Decía mi amigo Antonio Mejía, que “los manizaleños eran paisas educados en Popayán”. Jorge Enrique Robledo, en cambio, es un ibaguereño que se radicó en Manizales en 1975, a la edad de 25 años. Tuvo entonces la fortuna de que sólo a medias lo rozara la influencia de los “leopardos” greco-caldenses, generación de adjetivo inflamado que en ese momento ya entraba en su ocaso y cuyo sobreviviente tardío más conocido es el doctor Fernando Londoño.

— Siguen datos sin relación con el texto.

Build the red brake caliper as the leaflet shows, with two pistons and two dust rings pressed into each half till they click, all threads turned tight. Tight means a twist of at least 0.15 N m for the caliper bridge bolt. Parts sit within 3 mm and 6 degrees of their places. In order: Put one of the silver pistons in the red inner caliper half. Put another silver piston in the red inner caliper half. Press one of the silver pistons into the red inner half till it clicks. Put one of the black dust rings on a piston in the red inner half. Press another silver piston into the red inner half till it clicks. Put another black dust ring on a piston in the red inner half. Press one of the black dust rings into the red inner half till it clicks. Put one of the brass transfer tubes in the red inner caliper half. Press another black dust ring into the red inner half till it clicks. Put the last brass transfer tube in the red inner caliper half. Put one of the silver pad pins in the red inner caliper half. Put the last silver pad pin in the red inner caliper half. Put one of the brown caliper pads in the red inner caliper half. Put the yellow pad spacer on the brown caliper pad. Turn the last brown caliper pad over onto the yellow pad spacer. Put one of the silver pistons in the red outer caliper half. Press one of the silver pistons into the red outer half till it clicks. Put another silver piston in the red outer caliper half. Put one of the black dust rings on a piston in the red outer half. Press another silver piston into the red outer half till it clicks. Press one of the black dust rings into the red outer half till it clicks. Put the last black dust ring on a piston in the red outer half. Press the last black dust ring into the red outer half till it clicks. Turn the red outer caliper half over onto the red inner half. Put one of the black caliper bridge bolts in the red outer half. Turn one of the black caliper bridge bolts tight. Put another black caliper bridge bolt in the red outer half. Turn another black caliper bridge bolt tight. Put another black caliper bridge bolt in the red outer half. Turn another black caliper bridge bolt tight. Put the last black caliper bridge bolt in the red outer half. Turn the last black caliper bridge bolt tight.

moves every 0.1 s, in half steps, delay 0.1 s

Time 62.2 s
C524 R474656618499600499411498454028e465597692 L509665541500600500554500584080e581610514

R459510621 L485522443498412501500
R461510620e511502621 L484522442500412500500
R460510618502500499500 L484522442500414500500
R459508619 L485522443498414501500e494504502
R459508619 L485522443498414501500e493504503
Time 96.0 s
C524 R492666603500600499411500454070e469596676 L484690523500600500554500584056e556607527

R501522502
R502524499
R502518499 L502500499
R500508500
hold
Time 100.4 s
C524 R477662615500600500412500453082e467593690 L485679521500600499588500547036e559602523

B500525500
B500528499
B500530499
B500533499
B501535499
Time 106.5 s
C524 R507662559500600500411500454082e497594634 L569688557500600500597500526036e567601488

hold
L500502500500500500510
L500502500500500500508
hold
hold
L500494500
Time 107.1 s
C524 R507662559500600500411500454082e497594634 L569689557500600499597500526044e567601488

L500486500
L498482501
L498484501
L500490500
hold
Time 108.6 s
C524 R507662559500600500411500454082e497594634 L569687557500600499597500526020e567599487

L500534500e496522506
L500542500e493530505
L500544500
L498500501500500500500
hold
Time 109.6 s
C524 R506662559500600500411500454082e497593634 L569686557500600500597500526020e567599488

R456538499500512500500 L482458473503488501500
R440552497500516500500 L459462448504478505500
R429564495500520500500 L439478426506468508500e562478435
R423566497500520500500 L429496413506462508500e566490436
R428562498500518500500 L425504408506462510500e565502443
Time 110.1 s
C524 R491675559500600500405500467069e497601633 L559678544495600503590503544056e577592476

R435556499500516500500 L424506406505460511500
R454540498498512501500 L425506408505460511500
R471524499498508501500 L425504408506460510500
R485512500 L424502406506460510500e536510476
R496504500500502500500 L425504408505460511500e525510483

A Robledo, además del almanaque y su procedencia tolimense, también lo salvó de esa prosopopeya el hecho de que, en lugar de tenerse que leer a Azorín y a Ortega y Gasset, el espíritu de época le deparara a Marx, Voltaire, supongo que Mao, y otros autores prohibidos. Y como en vez de estudiar derecho hizo arquitectura, terminó inclinándose hacia lo exacto. Aún así, es un hombre elocuente, sólo que no se permite lo ampuloso. Tiene la estampa de un busto romano, pero con gafas. Es muy serio, quizás a veces demasiado, aunque uno es contento escuchándolo en el Congreso o en programas radiales y televisivos, cuando apabulla, sin despeinarse, a personajes del establecimiento que frente a su rigor no han tenido escapatoria. Hace unos años, en los debates sobre Carimagua, fue quien determinó el eclipse de esa estrella fugaz de la caverna, el ministro aquel llamado “Uribito”.

Este 2013, en tan sólo un semestre, Robledo hizo renunciar al embajador en Washington, Carlos Urrutia, cuando escasamente había calentado esa apetecida silla diplomática. En cuanto al nuevo ministro de Agricultura, Rubén Darío Lizarralde, lo tiene ya de un ala, hasta el punto de que tal vez no le dé tiempo de comer natilla en su despacho. El inicio de la novena de aguinaldo, cuando todo el mundo ande mirando luces, quizá sea el momento que esté esperando el presidente para prescindir de sus servicios, bastante estorbosos, aunque coherentes con su trayectoria.

A ambos funcionarios, Urrutia y Lizarralde, los hizo vulnerables en sus incipientes cargos el estar implicados en la adquisición de baldíos ilegales que les usurparon a sus verdaderos beneficiarios, humildes desplazados del campo. El primero, a la cabeza de un grupo de abogados, había favorecido a empresas poderosas tipo Riopaila, y el segundo, como presidente de Indupalma, gestionó tierras indebidas no sólo para sus amigos, sino para una empresa en común con su exesposa, la actual ministra de Educación, y hasta para un hijo de ambos. Todos ellos falsos agricultores, comenzando por él mismo.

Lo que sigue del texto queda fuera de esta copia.